Юлюкин захлопнул дверь, а Прохоров крикнул:

– А чего это ты закрылся?

– Учет у меня! – ответил Юлюкин. – Перепись материальных ценностей!

Прохоров, пожав плечами, ушел. А Юлюкин, возвращаясь, чуть не вскрикнул, наткнувшись на неизвестного человека.

– Кто это?

– Я, собственно...

Юлюкин вспомнил. Это был Шестернев, заведующий клубом, но фактически сторож, так как клуб давно бездействовал.

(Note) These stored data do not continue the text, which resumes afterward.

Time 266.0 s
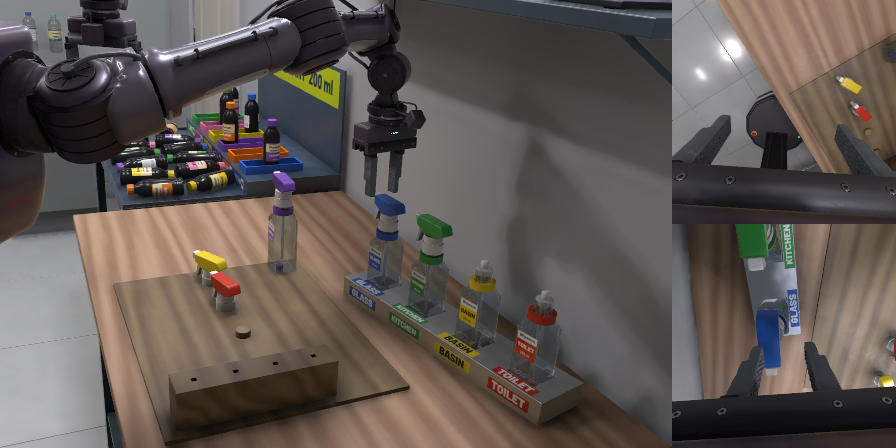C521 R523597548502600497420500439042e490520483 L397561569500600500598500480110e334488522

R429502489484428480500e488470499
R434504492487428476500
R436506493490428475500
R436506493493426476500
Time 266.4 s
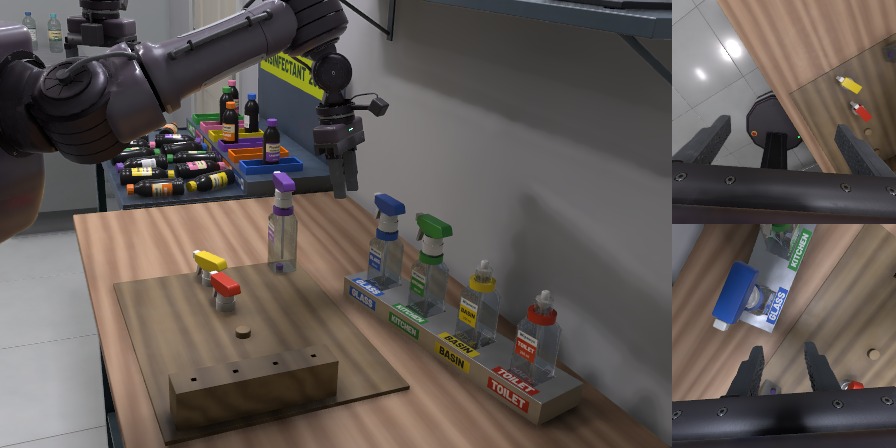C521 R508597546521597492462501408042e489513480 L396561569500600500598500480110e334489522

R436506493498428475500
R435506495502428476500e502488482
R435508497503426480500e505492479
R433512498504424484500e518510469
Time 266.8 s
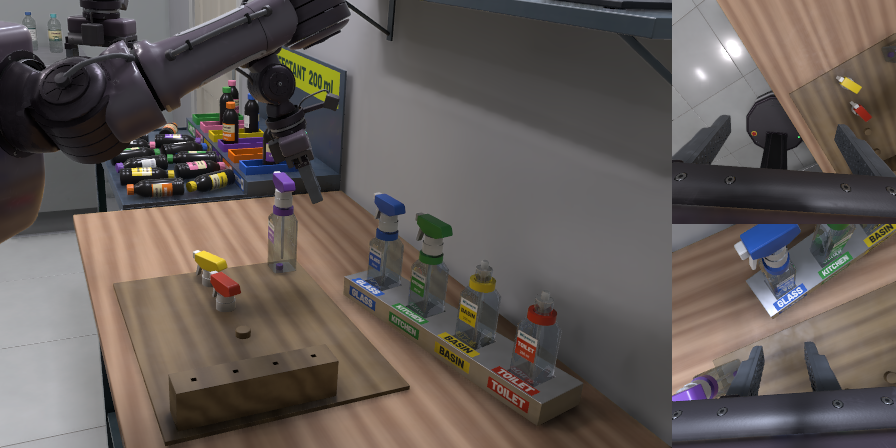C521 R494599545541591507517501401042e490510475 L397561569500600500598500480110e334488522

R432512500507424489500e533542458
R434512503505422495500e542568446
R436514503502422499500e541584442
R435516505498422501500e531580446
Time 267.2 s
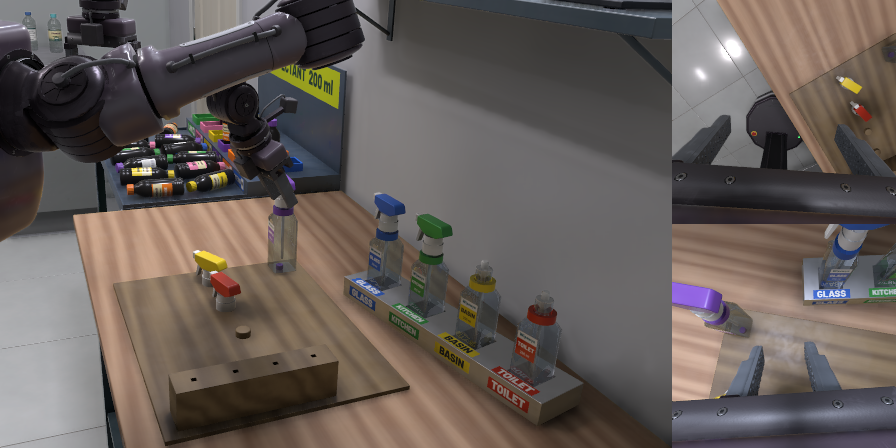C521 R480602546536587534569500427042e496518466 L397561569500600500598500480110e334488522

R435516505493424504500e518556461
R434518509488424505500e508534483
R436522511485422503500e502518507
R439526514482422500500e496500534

– Чего ты бродишь тут? – рассердился Юлюкин. – Иди домой.

– Я вообще-то при клубе... Комната у меня... А что тут происходит?

– Не твое дело. Иди в свою комнату и сторожи там. Изнутри. И никому ни слова.

– А о чем?

– Ни о чем!

Вернувшись к Нестерову и Андрею Ильичу, Юлюкин сказал, что был Прохоров.

– Вы ему ничего не говорите, – предупредил он Нестерова. – И вообще – никому. А то такие слухи по селу пойдут!

– Неужели ничего нельзя сделать? – спросил Андрей Ильич, с тоской глядя на непроницаемое лицо брата. Нестеров объяснил:

– Человек в такое состояние входит внезапно и выходит из него тоже внезапно. Бывает, на что-то откликается. На что-то хорошее. Или, наоборот, плохое.

Андрей Ильич, тут же уловив мысль, спросил:

– Лёва, груздей маринованных хочешь? А водочки холодной? А в Сочи поехать?

Лев Ильич на эти соблазны не откликнулся.

– Ну-ка, отойдите-ка, – сказал Андрей Ильич Юлюкину и Нестерову.